For a self-employed person making $100,000, the difference between a business deduction and a medical deduction on the same $2,000 expense is roughly $500 to $700 in actual tax saved, just from the self-employment tax reduction alone.
For this to work, the employment has to be genuine, the plan has to be formally written, it has to comply with non-discrimination rules under Section 105(h), and the massage itself still needs to be medically prescribed for a specific condition. C-corp owner-employees can skip the spousal hire step entirely and participate directly.
This is in the tax code, it's legal.
The quick version for people who skimmed
We don't gatekeep on this side of the internet, so: most people cannot write off their massage, the IRS has been saying this since 1939, and "I was stressed" is not a deduction category.

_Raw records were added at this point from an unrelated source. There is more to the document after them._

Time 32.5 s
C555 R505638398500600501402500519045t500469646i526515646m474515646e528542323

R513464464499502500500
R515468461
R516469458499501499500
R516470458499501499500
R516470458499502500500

Who actually can: athletes, dancers, self-employed people in physically demanding jobs with documentation, and massage therapists doing professional development.
Who might be able to with the right setup: anyone who gets a medical prescription for a specific condition, and self-employed people with a formally structured Section 105 HRA.
Not tax advice. Please consult a licensed tax professional before doing anything fun.